When Netflix burst on the scene in the late 90s they had a DVD rental by mail business. You went to their website and signed up for a monthly subscription that entitled you to a number of simultaneous movie rentals. Then you looked through their catalog of available movies, selected those you’d like to see and the order you’d like to see them in, and they mailed you the first few DVDs on your list. When you were done watching one, you slid it back into the envelope, mailed it back to Netflix, and they’d send the next movie on your list. The best part was that you could keep movies for as long as you wanted and there were never any late fees.

This was a huge departure from Blockbuster’s model of 9,000 stores and 60,000 employees, charging a fee at the point of rental, and collecting massive late fees when you forgot to return the movie by the time you promised you would. In fact, a substantial portion of that $6 billion in revenue was directly attributable to those late fees.
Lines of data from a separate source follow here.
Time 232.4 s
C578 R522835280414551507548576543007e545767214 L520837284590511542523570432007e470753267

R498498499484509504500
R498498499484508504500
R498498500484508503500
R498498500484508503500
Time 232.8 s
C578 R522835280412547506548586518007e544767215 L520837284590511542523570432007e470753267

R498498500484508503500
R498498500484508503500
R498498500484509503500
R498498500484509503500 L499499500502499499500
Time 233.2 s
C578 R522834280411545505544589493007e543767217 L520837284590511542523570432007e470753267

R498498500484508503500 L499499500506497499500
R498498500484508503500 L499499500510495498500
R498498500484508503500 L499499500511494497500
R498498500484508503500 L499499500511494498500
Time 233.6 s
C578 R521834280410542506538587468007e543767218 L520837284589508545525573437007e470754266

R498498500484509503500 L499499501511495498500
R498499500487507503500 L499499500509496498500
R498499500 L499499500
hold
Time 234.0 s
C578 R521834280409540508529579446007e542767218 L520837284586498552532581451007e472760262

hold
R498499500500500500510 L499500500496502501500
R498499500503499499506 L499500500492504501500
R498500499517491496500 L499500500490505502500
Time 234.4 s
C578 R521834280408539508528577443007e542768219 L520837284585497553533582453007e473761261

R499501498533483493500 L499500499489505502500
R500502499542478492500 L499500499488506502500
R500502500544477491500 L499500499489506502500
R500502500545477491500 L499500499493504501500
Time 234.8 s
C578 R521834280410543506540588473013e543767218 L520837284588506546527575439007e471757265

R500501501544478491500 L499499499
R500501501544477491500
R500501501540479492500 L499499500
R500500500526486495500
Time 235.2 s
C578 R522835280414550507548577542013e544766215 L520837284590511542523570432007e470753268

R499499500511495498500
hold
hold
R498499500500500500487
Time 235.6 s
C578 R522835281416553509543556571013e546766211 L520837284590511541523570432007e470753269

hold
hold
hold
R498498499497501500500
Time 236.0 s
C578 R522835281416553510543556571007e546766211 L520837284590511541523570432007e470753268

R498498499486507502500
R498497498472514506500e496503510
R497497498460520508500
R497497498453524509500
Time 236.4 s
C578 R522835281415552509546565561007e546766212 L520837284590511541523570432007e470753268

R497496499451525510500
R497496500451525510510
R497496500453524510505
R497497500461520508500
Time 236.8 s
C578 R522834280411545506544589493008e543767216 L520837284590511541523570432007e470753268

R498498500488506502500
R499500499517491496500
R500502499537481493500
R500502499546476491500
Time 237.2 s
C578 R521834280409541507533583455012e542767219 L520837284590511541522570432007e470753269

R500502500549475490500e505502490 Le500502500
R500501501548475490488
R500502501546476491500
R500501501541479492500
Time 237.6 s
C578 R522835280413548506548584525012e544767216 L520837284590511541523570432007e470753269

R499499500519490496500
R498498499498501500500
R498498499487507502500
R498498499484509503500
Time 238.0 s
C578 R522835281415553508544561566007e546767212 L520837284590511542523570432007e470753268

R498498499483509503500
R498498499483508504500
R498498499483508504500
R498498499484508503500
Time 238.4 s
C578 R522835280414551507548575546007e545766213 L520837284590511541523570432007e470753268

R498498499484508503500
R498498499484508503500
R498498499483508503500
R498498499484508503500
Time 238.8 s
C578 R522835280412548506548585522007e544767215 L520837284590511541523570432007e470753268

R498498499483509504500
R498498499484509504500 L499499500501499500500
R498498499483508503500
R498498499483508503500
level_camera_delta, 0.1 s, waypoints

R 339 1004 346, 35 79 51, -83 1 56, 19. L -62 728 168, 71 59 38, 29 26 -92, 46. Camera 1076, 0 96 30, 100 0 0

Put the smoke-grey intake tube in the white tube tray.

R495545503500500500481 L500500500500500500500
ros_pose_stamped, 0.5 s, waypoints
It was common knowledge in the late 90s that streaming video would one day be the norm, even if it wasn’t entirely clear exactly how it would work or what it would look like. The technology was out there; it was just waiting for bandwidth and computing power to catch up. While they were waiting, Netflix built a video rental engine that could accommodate a faster distribution method, or indeed, any distribution method that came along. And Blockbuster just kept raking in the dough with the old model that had served them so well for decades. That model continued to work beautifully, right up until it didn’t and Blockbuster went out of business.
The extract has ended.